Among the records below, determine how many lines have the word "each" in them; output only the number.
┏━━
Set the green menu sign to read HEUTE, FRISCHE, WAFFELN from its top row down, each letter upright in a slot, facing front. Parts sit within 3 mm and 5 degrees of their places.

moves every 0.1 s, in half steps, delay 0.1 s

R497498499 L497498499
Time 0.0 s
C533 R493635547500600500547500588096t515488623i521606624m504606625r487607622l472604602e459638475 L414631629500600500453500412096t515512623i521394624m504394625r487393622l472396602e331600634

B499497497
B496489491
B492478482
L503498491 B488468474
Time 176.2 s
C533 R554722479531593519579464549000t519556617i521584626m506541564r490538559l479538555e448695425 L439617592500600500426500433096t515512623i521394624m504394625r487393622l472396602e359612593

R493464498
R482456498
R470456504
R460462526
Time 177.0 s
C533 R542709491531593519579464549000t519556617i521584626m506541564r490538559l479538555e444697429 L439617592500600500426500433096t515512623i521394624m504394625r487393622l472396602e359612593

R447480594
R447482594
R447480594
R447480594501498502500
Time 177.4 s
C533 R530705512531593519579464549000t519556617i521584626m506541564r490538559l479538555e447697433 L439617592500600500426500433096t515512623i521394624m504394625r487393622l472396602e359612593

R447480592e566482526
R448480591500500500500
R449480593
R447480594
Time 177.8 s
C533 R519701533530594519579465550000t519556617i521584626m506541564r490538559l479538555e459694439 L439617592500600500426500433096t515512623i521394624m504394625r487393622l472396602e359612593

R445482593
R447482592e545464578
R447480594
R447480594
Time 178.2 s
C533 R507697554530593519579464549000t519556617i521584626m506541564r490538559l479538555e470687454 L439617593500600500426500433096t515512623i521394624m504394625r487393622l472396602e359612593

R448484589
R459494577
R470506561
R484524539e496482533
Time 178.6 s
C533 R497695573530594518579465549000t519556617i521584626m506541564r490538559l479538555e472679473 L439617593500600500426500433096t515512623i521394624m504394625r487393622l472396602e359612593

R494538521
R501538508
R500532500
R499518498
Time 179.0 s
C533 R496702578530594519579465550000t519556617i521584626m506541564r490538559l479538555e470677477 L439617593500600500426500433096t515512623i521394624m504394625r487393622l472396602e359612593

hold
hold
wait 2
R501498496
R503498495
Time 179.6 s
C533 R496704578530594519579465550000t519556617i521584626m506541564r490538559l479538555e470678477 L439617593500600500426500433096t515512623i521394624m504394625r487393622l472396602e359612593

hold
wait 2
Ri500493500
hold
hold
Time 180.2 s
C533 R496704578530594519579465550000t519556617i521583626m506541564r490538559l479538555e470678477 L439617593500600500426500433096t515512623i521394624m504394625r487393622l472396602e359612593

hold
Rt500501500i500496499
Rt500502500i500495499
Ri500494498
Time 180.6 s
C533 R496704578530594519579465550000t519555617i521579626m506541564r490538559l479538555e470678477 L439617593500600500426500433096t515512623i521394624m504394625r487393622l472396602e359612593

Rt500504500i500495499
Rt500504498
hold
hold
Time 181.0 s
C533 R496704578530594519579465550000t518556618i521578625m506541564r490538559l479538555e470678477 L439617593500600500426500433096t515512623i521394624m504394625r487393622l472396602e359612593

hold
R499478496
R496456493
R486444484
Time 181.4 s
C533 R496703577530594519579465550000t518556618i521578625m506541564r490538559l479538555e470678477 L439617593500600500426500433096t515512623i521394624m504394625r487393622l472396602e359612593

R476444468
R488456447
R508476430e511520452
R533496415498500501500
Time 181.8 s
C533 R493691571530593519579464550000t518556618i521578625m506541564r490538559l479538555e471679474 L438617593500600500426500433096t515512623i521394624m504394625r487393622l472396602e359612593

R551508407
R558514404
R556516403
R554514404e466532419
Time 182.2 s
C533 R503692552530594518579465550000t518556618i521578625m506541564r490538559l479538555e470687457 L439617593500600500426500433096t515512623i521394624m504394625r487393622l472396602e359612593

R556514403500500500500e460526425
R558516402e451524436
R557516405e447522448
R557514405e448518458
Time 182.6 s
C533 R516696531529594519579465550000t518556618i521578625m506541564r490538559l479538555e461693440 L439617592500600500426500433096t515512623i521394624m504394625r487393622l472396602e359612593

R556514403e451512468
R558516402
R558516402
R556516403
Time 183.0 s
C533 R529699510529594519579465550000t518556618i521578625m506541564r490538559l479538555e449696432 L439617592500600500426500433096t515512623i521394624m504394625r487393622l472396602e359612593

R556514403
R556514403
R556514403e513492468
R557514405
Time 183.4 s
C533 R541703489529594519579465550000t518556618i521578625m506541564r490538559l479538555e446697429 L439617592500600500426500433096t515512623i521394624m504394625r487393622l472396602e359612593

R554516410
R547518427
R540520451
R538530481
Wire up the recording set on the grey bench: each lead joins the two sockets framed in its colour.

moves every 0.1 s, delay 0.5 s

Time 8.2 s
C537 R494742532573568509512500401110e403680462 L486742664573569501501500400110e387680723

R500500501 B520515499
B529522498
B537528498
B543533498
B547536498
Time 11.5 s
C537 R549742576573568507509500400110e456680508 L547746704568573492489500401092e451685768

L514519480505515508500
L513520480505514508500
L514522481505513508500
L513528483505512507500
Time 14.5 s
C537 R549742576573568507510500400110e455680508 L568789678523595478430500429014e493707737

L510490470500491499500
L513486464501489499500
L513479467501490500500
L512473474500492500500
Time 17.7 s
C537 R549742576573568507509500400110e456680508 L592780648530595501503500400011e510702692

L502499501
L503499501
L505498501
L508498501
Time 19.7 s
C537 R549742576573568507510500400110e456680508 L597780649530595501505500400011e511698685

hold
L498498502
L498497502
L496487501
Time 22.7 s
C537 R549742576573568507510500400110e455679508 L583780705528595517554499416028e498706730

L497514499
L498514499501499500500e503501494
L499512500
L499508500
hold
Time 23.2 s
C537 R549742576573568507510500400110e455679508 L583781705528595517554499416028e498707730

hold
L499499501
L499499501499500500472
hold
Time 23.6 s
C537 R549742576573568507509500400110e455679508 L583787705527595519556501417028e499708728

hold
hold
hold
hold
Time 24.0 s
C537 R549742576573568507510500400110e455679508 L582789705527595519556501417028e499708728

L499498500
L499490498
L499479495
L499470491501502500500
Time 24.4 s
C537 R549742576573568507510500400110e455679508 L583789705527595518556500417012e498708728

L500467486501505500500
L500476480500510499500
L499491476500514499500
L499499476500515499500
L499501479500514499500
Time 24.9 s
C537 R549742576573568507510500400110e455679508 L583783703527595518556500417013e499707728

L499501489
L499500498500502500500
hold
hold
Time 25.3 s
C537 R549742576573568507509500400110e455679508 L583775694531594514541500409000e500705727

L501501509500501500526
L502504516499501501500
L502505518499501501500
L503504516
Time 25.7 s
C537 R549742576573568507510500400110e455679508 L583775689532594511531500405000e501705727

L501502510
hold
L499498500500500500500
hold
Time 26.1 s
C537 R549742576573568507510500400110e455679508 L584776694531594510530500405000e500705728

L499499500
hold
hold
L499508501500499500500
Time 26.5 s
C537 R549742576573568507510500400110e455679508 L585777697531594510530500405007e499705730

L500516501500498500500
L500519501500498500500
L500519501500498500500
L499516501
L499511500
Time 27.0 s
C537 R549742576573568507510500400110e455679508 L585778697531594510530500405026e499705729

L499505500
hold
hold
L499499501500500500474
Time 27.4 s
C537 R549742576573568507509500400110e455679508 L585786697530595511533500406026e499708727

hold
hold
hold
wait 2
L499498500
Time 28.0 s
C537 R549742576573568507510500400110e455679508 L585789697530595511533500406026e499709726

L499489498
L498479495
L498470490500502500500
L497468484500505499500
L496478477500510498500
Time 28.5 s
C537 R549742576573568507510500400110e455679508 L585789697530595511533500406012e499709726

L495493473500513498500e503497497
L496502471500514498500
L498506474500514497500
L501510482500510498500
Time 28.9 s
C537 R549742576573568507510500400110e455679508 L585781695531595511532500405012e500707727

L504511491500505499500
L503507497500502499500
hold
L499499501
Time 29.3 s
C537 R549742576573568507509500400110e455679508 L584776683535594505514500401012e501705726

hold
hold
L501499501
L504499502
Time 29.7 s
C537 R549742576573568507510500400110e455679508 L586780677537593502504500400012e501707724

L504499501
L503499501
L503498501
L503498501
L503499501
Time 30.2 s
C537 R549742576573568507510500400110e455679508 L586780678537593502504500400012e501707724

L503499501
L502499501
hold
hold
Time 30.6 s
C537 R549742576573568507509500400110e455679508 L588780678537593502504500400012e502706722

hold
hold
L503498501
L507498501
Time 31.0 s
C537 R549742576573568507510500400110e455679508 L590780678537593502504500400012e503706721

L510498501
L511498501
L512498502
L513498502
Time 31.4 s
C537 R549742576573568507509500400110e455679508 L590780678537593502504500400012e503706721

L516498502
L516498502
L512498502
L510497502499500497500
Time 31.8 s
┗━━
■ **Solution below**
2